O governo federal anunciou, nesta segunda-feira (13), a exoneração do presidente do INSS, Gilberto Waller. A decisão marca o fim de uma gestão de 11 meses. Para o seu lugar, o Ministério da Previdência Social nomeou a servidora de carreira Ana Cristina Viana Silveira. Mas, afinal, o que motivou essa mudança e como ela afeta a vida dos segurados?
A troca no comando do Instituto Nacional do Seguro Social (INSS) ocorre em um momento de grande pressão. O principal desafio da autarquia continua sendo a extensa fila de espera por benefícios. Além disso, o órgão ainda lida com os desdobramentos de fraudes passadas.
Por que ocorreu a exoneração do presidente do INSS?
A saída de Gilberto Waller foi motivada por divergências com o ministro da Previdência Social, Wolney Queiroz. O ponto central de tensão era o ritmo de redução da fila de requerimentos. Embora a gestão de Waller tenha alcançado um recorde de 1,6 milhão de processos concluídos em março, o governo avaliou que a queda não era suficiente.
Atualmente, o estoque de pedidos caiu de 3,1 milhões para 2,7 milhões. No entanto, o sistema recebe cerca de 61 mil novas solicitações todos os dias. Essa alta demanda exige uma resposta mais ágil para reverter a percepção negativa da população sobre o serviço prestado.
Além da pressão externa, havia tensões internas na autarquia. Recentemente, a diretora de Tecnologia da Informação deixou o cargo após meses de atritos com a presidência. Esse cenário de instabilidade contribuiu para a decisão do governo.
O peso das fraudes e a gestão de crise
Gilberto Waller assumiu o INSS em abril de 2025, em meio a uma grave crise. Seu antecessor foi afastado durante a “Operação Sem Desconto”, da Polícia Federal. A investigação apurou um esquema bilionário de descontos indevidos nos benefícios de aposentados e pensionistas.
Durante seus 11 meses no cargo, Waller focou na gestão dessa crise. Ele comandou o processo de ressarcimento aos segurados lesados. Segundo dados oficiais, o INSS devolveu quase R$ 3 bilhões a cerca de 4,3 milhões de pessoas afetadas pelas fraudes.
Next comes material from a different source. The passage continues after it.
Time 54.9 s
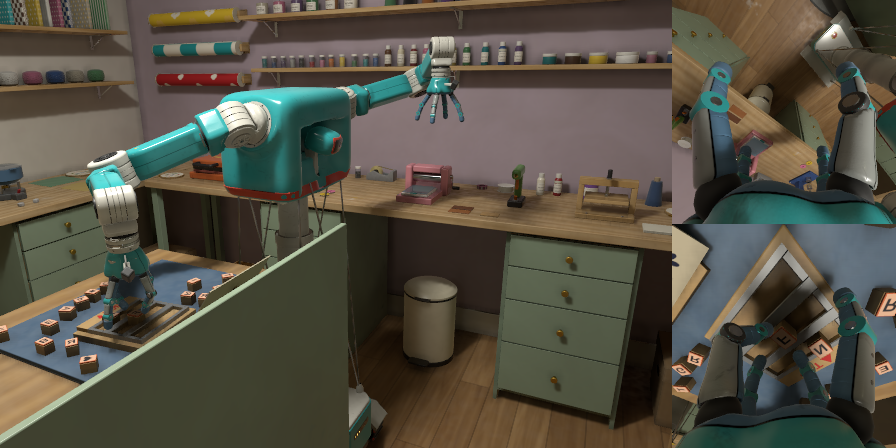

Apesar desse avanço no ressarcimento, a necessidade de focar no enfrentamento da fila de benefícios falou mais alto. O governo decidiu que era hora de virar a página das fraudes e priorizar a agilidade nas análises.
Quem é a nova presidente do INSS?
Para substituir Waller, o governo escolheu Ana Cristina Viana Silveira. Ela é servidora de carreira do INSS desde 2003. Antes de assumir a presidência, Ana Cristina atuava como secretária-executiva adjunta do Ministério da Previdência Social.
A nova presidente tem um perfil técnico e vasta experiência no setor. Ela presidiu o Conselho de Recursos da Previdência Social (CRPS) por quase três anos. Durante sua gestão no conselho, a capacidade de análise de recursos foi duplicada.
A escolha de Ana Cristina reflete a busca por uma visão sistêmica do fluxo previdenciário. O objetivo é simplificar os processos internos e acelerar a concessão de benefícios. Além disso, sua nomeação aumenta a presença feminina no alto escalão do órgão.
Quais os impactos para os segurados?
A exoneração do presidente do INSS e a chegada da nova gestão trazem expectativas de mudanças práticas. Para os segurados que aguardam na fila, a principal promessa é a aceleração das análises. A nova presidente tem a missão estratégica de reduzir o tempo de espera.
O governo espera que a experiência de Ana Cristina ajude a destravar os processos. Medidas como a nacionalização da fila e mutirões de perícia médica devem ser intensificadas. O foco total agora é garantir que os cidadãos recebam seus direitos de forma mais rápida e eficiente.